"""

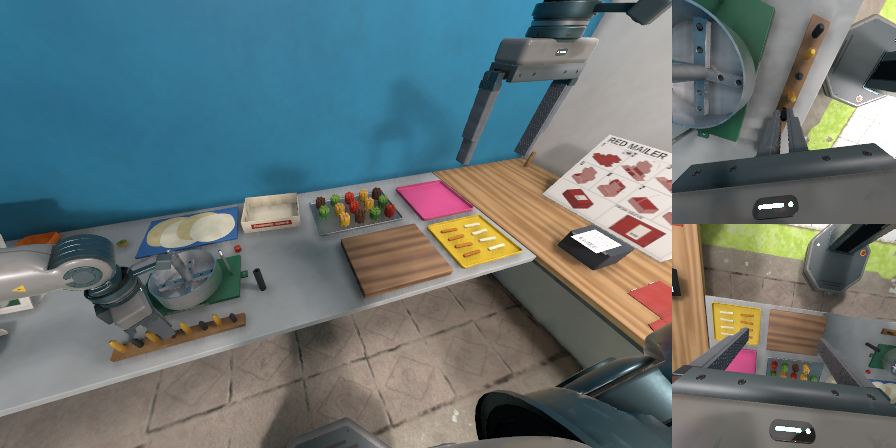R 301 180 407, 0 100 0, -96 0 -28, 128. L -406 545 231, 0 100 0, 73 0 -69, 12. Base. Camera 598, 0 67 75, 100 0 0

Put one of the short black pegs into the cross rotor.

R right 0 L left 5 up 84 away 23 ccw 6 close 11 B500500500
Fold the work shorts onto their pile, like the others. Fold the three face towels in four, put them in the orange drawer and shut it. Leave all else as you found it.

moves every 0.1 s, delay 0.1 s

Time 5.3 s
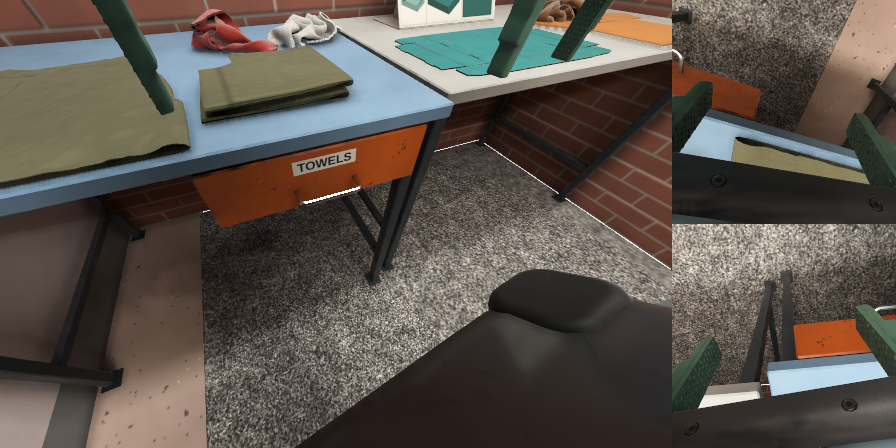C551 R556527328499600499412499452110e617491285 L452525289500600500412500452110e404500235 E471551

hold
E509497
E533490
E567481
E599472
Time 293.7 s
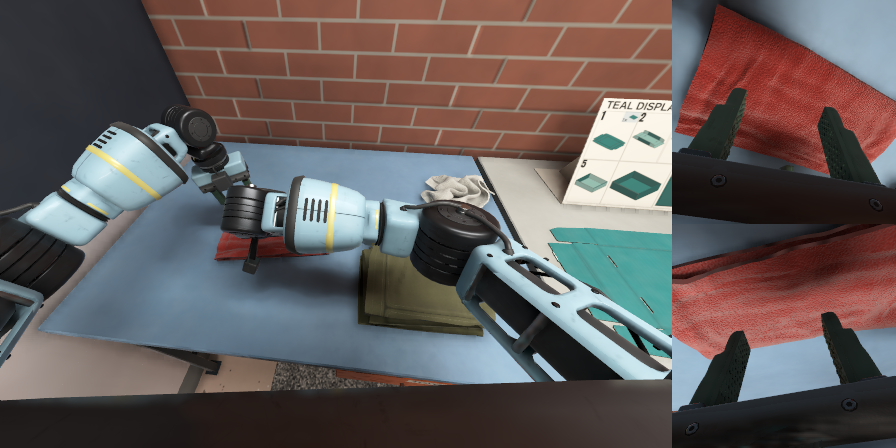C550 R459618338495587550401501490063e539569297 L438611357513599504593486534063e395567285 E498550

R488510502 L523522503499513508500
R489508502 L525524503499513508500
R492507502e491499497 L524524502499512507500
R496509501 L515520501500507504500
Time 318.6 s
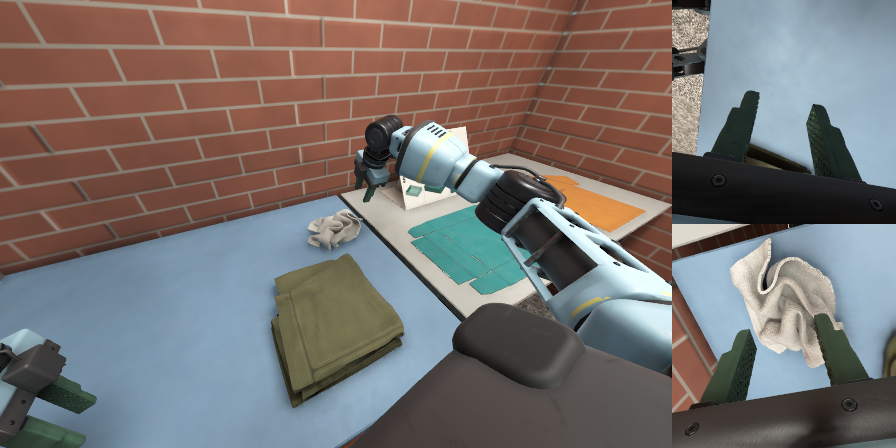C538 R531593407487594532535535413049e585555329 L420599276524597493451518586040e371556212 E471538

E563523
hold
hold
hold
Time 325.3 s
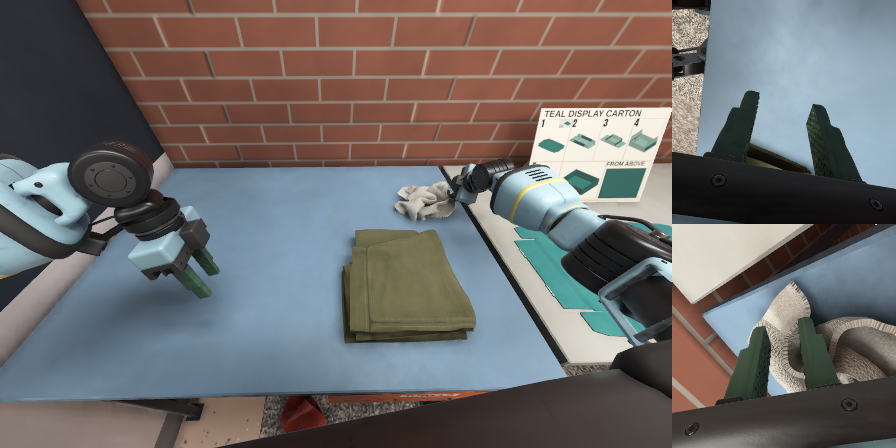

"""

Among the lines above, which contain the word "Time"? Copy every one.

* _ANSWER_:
Time 5.3 s
Time 293.7 s
Time 318.6 s
Time 325.3 s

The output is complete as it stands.